Because implant overdentures typically involve placing only a few implants, many patients experience less overall surgical burden, and recovery can be relatively quick. Many people return to routine activities the same day or within 1–2 days. Discomfort can often be managed with prescribed medications and cold compresses.

Q. Can I keep using my current denture?

If your existing denture is in good condition and fits reasonably well, it may be possible to retrofit it with attachment components (such as snap-type attachments) and reuse it—helping reduce time and cost. However, if the denture is significantly loose or worn, a newly fabricated denture may be more effective. This is best decided after clinical evaluation.

Q. Do I need to remove and clean an implant-supported denture frequently?
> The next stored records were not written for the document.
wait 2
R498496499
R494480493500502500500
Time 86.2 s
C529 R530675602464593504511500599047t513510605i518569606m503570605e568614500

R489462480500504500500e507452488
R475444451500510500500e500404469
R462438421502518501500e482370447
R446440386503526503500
It depends on the type. A removable implant overdenture can typically be detached by the patient for daily cleaning, which many people find convenient for hygiene. A fixed implant prosthesis (secured with screws) cannot be removed by the patient and usually requires periodic professional maintenance at the clinic.

Q. When is the best time to start treatment?
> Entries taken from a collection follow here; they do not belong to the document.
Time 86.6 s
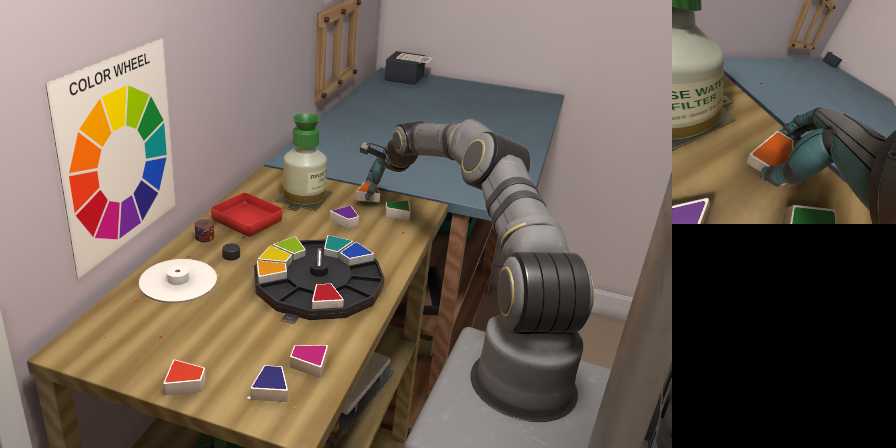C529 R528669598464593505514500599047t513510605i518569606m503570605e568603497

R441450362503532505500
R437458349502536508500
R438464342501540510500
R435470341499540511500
If your denture repeatedly becomes loose, interferes with eating, or causes ongoing discomfort, it’s best to visit a dental clinic sooner rather than later. The longer the issue is left untreated, the more jawbone resorption may progress, potentially making future treatment more complex. Early evaluation and timely care can help improve comfort and quality of life.

成功的な治療のために患者が医療者と相談している場面
A Final Word
A loose denture is not simply an unavoidable part of aging—it is often a problem that can be effectively addressed. Implant-supported dentures (overdentures) can improve stability and chewing function while typically involving less burden than full-arch implant treatment. Rather than enduring ongoing discomfort, it is important to get an accurate evaluation of your current condition so you can regain a healthier diet and a better quality of life. Because there are several types of implant overdentures and the best option varies by individual, you should establish a treatment plan only after a thorough diagnosis and consultation with a dental professional.

Sources

  • Emami, E., et al. (2013). The impact of edentulism on oral and general health. International Journal of Dentistry, 2013, 498305.
  • Atwood, D. A. (1971). Reduction of residual ridges: A major oral disease entity. Journal of Prosthetic Dentistry, 26(3), 266–279.
  • Pjetursson, B. E., et al. (2014). Implant-supported removable dental prostheses: A systematic review. Clinical Oral Implants Research, 25(6), 93–113.